An hour’s drive down I-4 brings us to Tampa, where Media General Inc. has spent $40 million on the News Center, a convergence experiment housing The Tampa Tribune, the local NBC affiliate and their online presences (see p. 13). Among the surprises unearthed by TechNews regular Pete Wetmore: This stuff isn’t just cool—it’s already making money.

And finally, columnist David M. Cole offers up a three-pronged plan to start experimenting (see p. 36). Better yet, it doesn’t even sound that painful.

While Tampa’s News Center and similar ventures remain high-stakes experiments, last fall’s political wrangling in its home state could make it commonplace. With a new administration, the cross-ownership ban barring newspapers from owning television stations in the same market may be lifted. And many publishers could become broadcasters as well.

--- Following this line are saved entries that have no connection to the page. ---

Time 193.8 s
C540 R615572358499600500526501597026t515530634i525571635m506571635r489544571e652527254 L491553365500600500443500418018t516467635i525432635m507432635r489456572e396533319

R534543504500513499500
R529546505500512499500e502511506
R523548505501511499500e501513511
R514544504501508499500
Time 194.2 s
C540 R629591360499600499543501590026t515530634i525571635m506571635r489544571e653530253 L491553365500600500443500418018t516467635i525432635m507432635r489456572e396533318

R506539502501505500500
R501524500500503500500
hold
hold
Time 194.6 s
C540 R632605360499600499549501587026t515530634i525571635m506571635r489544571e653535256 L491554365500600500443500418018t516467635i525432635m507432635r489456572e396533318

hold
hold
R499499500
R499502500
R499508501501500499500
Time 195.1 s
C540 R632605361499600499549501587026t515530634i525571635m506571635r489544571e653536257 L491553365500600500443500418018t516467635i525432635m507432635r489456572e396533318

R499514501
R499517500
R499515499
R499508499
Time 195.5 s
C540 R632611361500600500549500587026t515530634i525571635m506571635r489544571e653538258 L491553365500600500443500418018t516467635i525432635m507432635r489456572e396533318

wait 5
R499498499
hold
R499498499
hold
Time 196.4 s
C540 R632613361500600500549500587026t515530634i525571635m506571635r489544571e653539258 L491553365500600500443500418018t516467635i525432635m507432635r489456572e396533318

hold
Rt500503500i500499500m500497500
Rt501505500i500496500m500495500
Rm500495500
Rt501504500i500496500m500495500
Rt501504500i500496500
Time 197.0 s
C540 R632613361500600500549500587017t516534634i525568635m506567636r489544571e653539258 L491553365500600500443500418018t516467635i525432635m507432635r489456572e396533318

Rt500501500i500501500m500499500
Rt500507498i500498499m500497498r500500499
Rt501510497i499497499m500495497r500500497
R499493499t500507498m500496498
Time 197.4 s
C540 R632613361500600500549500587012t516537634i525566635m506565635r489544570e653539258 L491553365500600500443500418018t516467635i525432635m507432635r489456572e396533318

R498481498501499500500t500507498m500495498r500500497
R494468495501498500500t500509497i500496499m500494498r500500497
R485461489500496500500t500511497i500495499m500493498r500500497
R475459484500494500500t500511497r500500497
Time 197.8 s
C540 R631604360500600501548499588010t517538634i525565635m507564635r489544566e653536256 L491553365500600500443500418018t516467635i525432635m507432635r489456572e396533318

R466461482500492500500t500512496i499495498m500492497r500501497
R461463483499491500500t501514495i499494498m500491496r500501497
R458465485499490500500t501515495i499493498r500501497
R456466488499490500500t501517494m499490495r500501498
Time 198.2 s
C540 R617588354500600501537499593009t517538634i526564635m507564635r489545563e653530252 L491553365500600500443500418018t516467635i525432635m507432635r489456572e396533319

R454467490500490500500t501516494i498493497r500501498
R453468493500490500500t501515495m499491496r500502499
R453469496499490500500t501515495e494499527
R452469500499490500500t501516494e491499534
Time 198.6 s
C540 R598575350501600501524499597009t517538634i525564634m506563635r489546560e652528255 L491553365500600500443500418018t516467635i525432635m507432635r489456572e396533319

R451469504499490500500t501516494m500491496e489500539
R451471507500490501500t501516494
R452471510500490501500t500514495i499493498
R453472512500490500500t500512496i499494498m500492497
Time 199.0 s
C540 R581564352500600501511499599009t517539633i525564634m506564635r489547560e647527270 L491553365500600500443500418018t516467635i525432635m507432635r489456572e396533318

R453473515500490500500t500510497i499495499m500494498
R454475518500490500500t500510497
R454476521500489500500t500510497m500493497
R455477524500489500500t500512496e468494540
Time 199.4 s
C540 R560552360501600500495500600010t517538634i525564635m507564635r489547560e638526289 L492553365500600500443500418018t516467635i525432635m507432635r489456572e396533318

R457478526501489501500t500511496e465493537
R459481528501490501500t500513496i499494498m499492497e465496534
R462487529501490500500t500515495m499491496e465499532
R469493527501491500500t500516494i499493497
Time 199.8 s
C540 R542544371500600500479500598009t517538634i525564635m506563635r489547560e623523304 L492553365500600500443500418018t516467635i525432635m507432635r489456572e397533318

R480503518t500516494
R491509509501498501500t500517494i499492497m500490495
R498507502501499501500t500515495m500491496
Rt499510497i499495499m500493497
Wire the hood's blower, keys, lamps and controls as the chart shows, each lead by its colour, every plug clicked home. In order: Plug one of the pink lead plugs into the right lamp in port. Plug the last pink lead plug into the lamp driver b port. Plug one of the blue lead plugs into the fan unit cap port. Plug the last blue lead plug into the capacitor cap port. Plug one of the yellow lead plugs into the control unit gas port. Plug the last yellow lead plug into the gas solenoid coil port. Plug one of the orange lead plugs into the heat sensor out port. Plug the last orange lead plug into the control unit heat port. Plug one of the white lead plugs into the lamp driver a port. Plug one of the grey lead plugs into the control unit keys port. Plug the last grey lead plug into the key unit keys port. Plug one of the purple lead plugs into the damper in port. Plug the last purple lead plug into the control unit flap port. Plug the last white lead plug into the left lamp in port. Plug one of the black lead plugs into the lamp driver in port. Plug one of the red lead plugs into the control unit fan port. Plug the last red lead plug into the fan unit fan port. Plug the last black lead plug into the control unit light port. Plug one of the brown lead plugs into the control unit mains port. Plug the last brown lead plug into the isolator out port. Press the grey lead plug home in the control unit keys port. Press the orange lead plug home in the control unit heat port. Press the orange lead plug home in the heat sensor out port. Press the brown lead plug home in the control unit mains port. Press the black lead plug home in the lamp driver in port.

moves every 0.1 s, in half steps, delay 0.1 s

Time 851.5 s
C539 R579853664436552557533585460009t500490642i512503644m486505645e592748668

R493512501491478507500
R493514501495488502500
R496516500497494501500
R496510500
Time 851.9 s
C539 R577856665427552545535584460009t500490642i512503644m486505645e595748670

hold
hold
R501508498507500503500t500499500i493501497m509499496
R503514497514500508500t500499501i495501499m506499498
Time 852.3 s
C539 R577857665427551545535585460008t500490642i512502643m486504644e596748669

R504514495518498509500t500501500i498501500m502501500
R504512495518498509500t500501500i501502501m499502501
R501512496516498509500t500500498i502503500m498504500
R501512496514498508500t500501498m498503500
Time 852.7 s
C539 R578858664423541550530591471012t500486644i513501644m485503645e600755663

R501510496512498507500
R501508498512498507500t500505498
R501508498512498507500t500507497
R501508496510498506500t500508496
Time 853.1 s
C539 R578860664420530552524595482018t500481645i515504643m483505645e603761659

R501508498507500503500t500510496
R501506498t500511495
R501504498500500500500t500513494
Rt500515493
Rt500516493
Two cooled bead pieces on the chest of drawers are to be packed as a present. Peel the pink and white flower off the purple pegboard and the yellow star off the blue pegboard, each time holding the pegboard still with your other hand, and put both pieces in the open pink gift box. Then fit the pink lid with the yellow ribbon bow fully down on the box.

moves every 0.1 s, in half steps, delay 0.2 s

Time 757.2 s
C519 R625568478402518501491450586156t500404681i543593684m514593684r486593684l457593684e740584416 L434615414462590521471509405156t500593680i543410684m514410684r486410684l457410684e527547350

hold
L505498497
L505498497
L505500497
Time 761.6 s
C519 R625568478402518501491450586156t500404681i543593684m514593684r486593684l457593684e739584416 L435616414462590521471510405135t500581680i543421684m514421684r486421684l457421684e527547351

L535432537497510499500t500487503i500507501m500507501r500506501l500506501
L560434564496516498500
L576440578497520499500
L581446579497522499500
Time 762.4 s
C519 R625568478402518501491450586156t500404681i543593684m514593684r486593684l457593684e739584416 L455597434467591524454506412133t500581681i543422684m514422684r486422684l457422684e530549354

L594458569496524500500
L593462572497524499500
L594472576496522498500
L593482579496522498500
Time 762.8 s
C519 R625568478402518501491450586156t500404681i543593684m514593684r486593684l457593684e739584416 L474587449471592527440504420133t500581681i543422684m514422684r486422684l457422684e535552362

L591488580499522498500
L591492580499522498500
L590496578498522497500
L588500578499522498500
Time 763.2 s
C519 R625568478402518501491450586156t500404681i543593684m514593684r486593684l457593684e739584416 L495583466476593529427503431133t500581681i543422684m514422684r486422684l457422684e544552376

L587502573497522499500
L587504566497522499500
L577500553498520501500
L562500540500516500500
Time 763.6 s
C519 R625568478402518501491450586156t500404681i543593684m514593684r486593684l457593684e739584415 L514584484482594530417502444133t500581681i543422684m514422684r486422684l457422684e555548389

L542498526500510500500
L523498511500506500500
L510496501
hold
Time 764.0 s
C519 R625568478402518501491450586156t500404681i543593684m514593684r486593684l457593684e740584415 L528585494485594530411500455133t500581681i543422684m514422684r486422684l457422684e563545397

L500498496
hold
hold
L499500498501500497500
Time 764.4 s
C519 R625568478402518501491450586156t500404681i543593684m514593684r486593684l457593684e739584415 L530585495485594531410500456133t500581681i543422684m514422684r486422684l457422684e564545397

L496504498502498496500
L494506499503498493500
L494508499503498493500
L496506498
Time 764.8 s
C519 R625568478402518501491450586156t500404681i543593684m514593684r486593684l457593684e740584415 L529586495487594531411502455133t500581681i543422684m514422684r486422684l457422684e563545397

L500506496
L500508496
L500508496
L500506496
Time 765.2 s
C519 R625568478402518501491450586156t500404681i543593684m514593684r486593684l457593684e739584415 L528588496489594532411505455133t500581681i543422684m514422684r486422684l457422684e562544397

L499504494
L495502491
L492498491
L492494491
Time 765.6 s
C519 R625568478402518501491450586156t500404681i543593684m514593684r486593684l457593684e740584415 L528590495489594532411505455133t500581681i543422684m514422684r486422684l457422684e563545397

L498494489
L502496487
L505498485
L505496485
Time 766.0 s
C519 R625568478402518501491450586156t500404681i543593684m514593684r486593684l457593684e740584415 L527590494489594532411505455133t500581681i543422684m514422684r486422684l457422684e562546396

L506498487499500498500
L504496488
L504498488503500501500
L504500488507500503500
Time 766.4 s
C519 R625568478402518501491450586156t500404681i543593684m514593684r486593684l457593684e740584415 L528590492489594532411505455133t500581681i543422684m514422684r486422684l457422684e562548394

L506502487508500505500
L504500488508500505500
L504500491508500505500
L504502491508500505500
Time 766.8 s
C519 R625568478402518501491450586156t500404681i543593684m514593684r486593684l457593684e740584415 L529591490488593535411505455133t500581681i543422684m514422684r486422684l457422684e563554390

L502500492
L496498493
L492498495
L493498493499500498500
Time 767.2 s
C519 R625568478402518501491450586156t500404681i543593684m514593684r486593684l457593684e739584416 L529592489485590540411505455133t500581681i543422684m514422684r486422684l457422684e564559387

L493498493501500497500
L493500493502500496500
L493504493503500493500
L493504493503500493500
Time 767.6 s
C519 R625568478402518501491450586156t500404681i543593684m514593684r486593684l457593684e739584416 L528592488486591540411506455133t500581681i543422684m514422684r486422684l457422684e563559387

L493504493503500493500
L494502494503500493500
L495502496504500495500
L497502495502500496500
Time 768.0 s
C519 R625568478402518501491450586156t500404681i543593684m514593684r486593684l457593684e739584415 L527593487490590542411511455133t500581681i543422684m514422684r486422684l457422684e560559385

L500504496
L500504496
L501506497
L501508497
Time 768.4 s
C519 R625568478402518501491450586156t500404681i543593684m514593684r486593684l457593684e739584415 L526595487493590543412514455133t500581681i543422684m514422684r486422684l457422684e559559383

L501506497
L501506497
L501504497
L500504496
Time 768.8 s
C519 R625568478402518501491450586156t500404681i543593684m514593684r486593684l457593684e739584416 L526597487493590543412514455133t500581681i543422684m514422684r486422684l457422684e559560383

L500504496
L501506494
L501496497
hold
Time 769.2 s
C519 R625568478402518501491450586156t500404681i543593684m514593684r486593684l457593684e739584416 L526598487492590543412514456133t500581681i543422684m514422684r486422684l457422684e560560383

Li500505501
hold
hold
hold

So who knows? All of the sudden, our sites get more flashy video for broadband users. Television newscasts get some, heaven forbid, depth from their print brethren. The newspaper itself gets some plugs in both media that help boost readership. Though personally, I’m glad I’m not out on the front lines of this brave new world—I’d hate to see how I’d mangle the word "rooster" on live TV.  

Mark Toner Signature

Mark Toner
Editor
tonem@naa.org


Correction

An article about The Miami Herald’s waste-reduction programs (TechNews, January/February 2001, p. 14) incorrectly described two tax rebates. The Herald received a $70,000 tax break after joining the Environmental Protection Agency’s Energy Star program. Sponsored by the Florida Department of Labor and Employment Security, the program determined that at least 75 percent of electric consumption was related to manufacturing. The Herald also garnered $56,000 in utility rebates last year after installing high-efficiency chiller units, and earned roughly $60,000 for recovering 850 pounds of silver in 1999. TechNews regrets the errors.